Andy Griffith dead at 86
Griffith's career included stints on Broadway, notably "No Time for Sergeants"; movies such as Elia Kazan's "A Face in the Crowd"; and records. He was inducted into the Academy of Television Arts Hall of Fame in 1992 and in 2005, he received the Presidential Medal of Freedom, one of the country's highest civilian honors.
"The Andy Griffith Show" was one of only three series in TV history to bow out at the top of the ratings. (The others were "I Love Lucy" and "Seinfeld.") Griffith said he decided to end it "because I thought it was slipping, and I didn't want it to go down further."
When asked in 2007 to name his favorite episodes, the ones atop Griffith's list were the shows that emphasized Knotts' character. Griffith and Knotts had become friends while performing in "No Time for Sergeants," and remained so until Knotts' death in 2006 at 81.
"The second episode that we shot, I knew Don should be funny and I should play straight for him," Griffith said. "That opened up the whole series because I could play straight for everybody else. And I didn't have to be funny. I just let them be funny."
Letting others get the laughs was something of a role reversal for Griffith, whose career took off after he recorded the comedic monologue "What It Was, Was Football."
That led to his first national television exposure on "The Ed Sullivan Show" in 1954, and the stage and screen versions as the bumbling draftee in "No Time for Sergeants."
In the drama "A Face in the Crowd," he starred as Larry "Lonesome" Rhodes, a local jailbird and amateur singer who becomes a homespun philosopher on national television. As his influence rises, his drinking, womanizing and lust for power are hidden by his handlers.
"Mr. Griffith plays him with thunderous vigor," The New York Times wrote. Said The Washington Post: "He seems to have one of those personalities that sets film blazing."
Griffith said Kazan led him through his role, and it was all a bit overwhelming for someone with, as he put it, just "one little acting course in college."

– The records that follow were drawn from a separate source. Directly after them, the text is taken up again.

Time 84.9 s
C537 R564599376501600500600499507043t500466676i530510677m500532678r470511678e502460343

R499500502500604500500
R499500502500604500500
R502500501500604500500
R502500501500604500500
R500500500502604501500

"He would call me in the morning into his little office there, and he'd tell me all the colors that he wanted to see from my character that day," he recalled in 2007.

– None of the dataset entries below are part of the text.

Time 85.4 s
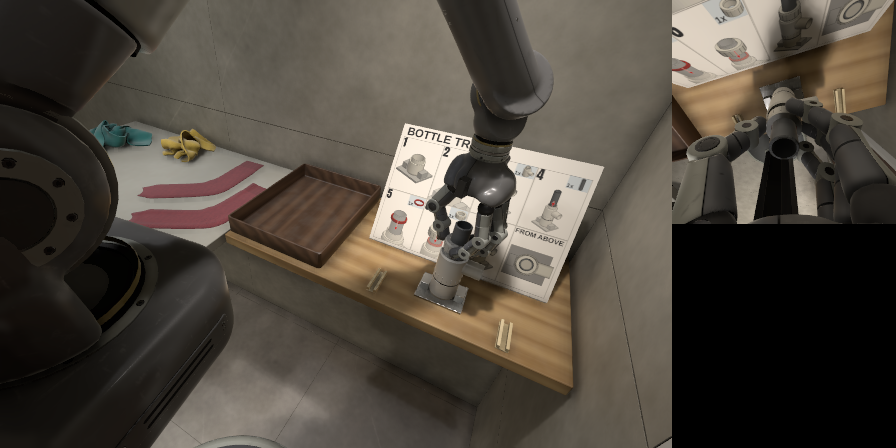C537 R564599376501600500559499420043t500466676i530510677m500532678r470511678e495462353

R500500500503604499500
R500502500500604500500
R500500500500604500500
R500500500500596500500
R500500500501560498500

"Lonesome Rhodes had wild mood swings. He'd be very happy, he'd be very said, he'd be very angry, very depressed," he said. "And I had to pull all of these emotions out of myself. And it wasn't easy."

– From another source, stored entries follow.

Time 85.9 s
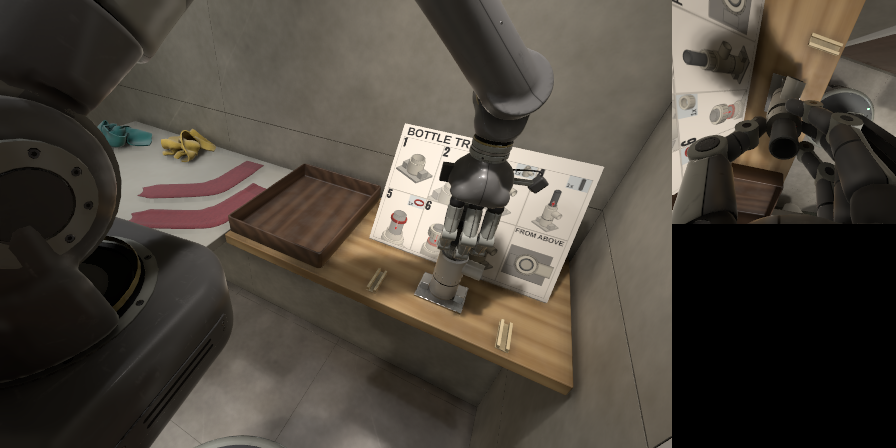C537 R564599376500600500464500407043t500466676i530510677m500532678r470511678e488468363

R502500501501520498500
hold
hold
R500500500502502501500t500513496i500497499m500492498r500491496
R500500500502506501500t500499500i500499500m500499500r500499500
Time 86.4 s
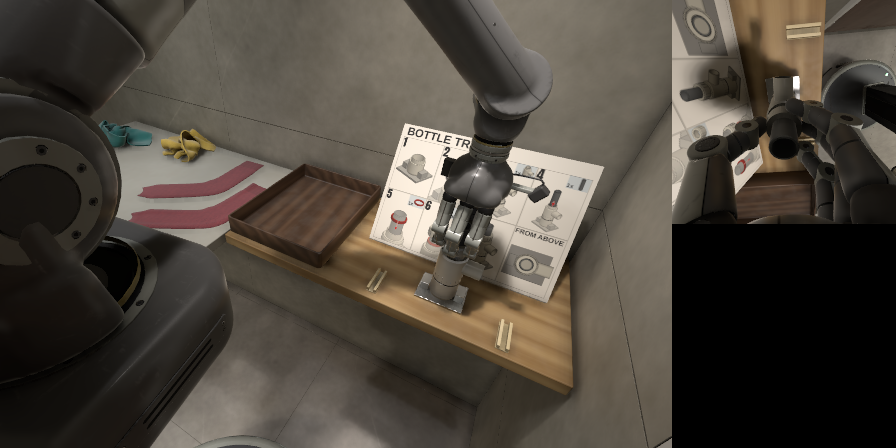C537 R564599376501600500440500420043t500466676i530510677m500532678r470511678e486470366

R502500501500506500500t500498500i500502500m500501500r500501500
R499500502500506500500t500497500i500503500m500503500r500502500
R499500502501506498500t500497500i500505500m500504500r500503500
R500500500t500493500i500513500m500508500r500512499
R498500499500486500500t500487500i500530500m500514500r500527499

His role as Sheriff Taylor seemingly obliterated Hollywood's memory of Griffith as a bad guy. But then, after that show ended, he found roles scarce until he landed a bad-guy role in "Pray for the Wildcats."
Hollywood's memory bank dried up again, he said. "I couldn't get anything but heavies. It's funny how that town is out there. They see you one way."
More recently, Griffith won a Grammy in 1997 for his album of gospel music "I Love to Tell the Story - 25 Timeless Hymns."
In 2007, he appeared in the independent film "Waitress," playing the boss at the diner. The next year, he appeared in Brad Paisley's awarding-winning music video "Waitin' on a Woman."
Griffith was born in 1926 in Mount Airy and as a child sang and played slide trombone in the band at Grace Moravian Church. He studied at the University of North Carolina at Chapel Hill and for a time contemplated a career in the ministry. But he eventually got a job teaching high school music in Goldsboro.
His acting career began with the role of Sir Walter Raleigh in Paul Green's outdoor pageant, "The Lost Colony," in Manteo. And he remained in the area even after superstardom knocked at his door.
Griffith protected his privacy by building a circle of friends who revealed little to nothing about him. Strangers who asked where Griffith lived in Manteo would receive circular directions that took them to the beach, said William Ivey Long, the Tony Award-winning costume designer whose parents were friends with Griffith and his first wife, Barbara.
Griffith helped Long's father build the house where the family lived in a community of bohemian artists with little money, sharing quart jars of homemade vegetable soup with each other.
Both Long and Fincannon recalled Griffith's sneaky tendency to show up unexpectedly - sneaking into the choir at "The Lost Colony," or driving the grand marshals of the local Christmas parade incognito in his 1932 roadster convertible.
Fincannon described Griffith as the symbol of North Carolina, a role that "put heavy pressure on him because everyone felt like he was their best friend. With great grace, he handled the constant barrage of people wanting to talk to Andy Taylor."
He and his first wife, Barbara Edwards, had two children, Sam, who died in 1996, and Dixie. His second wife was Solica Cassuto. Both marriages ended in divorce. He married his third wife, Cindi Knight Griffith, in 1983.
"She and I are not only married, we're partners," Griffith said in 2007. "And she helps me very much with everything."
When asked if the real Griffith was more wise like Sheriff Taylor or cranky like Joe, the diner owner in "Waitress," Griffith said he was a bit of both, and then some.
"I'm not really wise. But I can be cranky," he said. "I can be a lot like Joe. But I'm lot like Andy Taylor, too. And I'm some Lonesome Rhodes."